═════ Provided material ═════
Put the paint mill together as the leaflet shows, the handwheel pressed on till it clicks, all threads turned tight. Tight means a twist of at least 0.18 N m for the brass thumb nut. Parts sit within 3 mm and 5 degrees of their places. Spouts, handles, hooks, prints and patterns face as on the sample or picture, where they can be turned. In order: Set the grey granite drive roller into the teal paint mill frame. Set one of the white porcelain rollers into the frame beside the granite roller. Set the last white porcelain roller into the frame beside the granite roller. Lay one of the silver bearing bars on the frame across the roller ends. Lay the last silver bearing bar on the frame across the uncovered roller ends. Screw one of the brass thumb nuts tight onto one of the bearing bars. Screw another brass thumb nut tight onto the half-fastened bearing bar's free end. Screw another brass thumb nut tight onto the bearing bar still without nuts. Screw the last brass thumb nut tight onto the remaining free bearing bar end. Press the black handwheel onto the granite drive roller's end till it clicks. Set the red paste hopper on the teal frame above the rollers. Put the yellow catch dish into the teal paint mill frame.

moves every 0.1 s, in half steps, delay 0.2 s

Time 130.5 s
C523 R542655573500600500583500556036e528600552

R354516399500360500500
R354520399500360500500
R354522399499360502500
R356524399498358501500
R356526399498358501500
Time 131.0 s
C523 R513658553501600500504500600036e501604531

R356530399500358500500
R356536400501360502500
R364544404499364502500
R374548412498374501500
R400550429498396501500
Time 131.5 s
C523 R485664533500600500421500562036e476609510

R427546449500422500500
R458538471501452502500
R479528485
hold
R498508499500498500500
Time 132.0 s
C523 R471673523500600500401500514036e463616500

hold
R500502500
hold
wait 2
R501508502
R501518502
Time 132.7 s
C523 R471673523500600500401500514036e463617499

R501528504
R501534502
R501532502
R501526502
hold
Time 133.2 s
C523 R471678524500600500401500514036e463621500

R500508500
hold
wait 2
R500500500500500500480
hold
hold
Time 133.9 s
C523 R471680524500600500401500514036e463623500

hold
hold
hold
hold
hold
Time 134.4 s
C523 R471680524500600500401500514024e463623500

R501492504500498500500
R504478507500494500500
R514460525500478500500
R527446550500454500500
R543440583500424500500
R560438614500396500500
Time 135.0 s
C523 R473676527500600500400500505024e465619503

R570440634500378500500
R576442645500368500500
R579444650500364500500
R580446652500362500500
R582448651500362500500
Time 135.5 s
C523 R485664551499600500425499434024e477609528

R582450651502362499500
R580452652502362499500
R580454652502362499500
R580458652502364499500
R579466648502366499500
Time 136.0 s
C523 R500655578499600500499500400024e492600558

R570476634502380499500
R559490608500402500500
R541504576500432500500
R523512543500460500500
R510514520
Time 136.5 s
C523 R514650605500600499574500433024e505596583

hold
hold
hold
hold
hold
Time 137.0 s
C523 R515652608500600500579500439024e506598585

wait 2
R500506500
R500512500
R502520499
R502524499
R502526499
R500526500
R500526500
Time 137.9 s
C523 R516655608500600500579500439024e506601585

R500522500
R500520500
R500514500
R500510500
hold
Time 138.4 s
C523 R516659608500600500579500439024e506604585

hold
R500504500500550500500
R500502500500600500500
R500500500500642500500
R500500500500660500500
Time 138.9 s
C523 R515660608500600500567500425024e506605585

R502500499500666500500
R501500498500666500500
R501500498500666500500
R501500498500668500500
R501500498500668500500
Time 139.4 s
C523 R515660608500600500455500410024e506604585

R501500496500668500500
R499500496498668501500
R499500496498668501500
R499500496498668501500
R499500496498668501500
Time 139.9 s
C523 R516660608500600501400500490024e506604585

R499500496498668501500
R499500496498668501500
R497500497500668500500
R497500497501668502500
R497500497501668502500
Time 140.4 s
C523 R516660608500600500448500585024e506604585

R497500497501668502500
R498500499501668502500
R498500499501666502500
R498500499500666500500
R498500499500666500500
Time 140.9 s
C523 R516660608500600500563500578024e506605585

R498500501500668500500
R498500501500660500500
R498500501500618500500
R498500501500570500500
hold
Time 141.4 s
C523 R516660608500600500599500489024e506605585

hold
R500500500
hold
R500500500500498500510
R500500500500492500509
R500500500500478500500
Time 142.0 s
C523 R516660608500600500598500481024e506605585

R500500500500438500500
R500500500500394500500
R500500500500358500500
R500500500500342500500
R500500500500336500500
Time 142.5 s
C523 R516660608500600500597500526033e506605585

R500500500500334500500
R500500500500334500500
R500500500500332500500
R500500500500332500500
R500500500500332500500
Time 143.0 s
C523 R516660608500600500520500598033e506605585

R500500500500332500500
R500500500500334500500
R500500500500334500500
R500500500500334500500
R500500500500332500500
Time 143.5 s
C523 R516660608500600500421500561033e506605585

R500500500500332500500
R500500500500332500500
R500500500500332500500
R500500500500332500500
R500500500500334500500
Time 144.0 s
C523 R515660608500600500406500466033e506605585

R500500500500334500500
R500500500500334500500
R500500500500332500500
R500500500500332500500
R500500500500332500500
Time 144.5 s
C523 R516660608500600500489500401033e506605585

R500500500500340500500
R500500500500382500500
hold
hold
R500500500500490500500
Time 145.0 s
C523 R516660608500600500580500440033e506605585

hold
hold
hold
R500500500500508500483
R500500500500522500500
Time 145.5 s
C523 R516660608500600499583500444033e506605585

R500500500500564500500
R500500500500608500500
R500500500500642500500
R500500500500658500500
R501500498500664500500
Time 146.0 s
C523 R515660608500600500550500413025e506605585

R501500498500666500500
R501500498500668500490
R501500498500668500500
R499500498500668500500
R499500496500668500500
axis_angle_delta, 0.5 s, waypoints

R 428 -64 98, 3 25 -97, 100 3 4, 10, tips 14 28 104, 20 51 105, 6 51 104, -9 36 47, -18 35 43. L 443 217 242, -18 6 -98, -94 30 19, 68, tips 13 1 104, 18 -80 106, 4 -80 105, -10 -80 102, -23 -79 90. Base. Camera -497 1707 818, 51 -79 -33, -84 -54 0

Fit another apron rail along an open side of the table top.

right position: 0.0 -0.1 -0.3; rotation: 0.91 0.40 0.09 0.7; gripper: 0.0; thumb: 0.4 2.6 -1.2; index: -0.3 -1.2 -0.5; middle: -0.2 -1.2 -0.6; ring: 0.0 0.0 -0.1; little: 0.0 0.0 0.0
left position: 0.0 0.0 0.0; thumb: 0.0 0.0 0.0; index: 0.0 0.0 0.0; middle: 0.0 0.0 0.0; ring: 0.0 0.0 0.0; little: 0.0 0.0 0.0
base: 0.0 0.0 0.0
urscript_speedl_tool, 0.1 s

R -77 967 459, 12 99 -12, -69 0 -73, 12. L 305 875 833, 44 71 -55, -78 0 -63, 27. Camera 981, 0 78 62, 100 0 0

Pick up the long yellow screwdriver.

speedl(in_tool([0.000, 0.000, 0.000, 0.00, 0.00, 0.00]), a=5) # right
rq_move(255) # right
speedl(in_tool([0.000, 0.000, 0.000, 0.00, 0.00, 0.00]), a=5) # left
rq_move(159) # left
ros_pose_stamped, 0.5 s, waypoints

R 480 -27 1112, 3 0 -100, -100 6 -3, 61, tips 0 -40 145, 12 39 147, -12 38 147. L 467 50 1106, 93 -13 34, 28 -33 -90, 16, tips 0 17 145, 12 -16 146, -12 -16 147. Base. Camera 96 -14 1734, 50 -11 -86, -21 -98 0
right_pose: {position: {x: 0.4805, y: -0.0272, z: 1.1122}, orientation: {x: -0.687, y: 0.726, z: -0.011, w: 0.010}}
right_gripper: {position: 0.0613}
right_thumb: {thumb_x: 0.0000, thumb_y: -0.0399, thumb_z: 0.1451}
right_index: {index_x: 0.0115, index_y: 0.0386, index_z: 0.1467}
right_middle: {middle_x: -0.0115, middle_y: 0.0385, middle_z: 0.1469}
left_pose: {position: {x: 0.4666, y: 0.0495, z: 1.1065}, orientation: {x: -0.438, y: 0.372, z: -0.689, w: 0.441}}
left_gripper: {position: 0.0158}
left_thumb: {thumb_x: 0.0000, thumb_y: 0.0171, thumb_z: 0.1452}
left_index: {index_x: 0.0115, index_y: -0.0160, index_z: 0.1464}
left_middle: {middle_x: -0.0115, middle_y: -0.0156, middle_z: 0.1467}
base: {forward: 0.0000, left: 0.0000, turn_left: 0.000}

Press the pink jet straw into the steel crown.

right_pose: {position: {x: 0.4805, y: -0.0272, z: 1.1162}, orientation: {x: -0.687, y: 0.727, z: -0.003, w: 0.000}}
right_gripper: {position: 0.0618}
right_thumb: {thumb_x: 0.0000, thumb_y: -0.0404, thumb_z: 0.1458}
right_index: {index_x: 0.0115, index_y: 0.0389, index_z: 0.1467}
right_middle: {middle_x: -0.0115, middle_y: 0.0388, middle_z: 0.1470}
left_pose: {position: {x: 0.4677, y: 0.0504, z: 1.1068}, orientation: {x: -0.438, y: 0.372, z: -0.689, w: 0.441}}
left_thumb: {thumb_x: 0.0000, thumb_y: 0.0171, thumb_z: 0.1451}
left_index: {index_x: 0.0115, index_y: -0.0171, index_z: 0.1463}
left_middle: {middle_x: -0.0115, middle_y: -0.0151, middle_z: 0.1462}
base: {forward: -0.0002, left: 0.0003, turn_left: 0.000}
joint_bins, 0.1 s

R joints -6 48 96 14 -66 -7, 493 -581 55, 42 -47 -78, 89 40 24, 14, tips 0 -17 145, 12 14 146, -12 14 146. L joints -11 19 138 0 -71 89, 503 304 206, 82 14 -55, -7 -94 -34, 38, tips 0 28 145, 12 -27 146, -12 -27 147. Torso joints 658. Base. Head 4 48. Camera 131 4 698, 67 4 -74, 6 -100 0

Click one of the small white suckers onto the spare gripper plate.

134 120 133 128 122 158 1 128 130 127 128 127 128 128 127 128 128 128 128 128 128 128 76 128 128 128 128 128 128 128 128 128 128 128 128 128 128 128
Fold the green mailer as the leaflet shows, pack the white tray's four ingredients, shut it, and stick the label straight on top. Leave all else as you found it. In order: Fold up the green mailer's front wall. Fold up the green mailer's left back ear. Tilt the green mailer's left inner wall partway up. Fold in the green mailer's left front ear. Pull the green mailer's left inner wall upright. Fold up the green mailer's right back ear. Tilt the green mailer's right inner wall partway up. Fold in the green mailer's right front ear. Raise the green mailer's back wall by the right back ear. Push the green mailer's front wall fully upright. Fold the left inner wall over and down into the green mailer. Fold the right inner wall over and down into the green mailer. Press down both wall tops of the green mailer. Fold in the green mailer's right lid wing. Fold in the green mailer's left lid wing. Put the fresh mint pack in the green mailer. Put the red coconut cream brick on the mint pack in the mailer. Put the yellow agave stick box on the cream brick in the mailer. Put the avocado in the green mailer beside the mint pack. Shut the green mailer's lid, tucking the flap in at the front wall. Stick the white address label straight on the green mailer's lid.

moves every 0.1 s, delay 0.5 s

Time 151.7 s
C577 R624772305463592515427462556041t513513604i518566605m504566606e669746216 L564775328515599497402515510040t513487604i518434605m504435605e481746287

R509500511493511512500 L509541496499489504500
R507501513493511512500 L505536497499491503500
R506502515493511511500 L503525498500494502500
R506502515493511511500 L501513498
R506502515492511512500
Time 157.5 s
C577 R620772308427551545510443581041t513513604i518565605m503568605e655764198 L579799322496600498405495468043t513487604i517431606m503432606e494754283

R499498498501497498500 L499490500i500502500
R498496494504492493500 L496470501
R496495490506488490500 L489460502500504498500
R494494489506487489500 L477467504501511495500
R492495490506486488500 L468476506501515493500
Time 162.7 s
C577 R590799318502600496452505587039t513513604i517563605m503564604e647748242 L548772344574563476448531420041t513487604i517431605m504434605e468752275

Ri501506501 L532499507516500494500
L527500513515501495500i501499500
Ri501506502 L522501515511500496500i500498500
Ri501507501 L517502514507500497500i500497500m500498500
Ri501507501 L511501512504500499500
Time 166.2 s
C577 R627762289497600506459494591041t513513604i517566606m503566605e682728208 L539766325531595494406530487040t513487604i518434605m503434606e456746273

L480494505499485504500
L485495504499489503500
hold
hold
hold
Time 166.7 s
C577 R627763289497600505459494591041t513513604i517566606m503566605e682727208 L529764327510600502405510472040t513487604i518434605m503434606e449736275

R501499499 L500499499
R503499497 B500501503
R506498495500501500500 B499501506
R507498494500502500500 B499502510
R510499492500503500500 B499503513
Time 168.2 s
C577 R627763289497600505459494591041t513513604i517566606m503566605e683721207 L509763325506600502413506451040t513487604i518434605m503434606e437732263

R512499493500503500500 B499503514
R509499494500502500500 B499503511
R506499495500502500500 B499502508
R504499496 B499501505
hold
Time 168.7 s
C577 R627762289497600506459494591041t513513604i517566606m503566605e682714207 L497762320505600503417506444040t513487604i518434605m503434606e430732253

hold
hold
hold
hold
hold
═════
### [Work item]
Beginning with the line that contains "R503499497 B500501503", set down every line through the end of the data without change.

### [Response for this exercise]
R503499497 B500501503
R506498495500501500500 B499501506
R507498494500502500500 B499502510
R510499492500503500500 B499503513
Time 168.2 s
C577 R627763289497600505459494591041t513513604i517566606m503566605e683721207 L509763325506600502413506451040t513487604i518434605m503434606e437732263

R512499493500503500500 B499503514
R509499494500502500500 B499503511
R506499495500502500500 B499502508
R504499496 B499501505
hold
Time 168.7 s
C577 R627762289497600506459494591041t513513604i517566606m503566605e682714207 L497762320505600503417506444040t513487604i518434605m503434606e430732253

hold
hold
hold
hold
hold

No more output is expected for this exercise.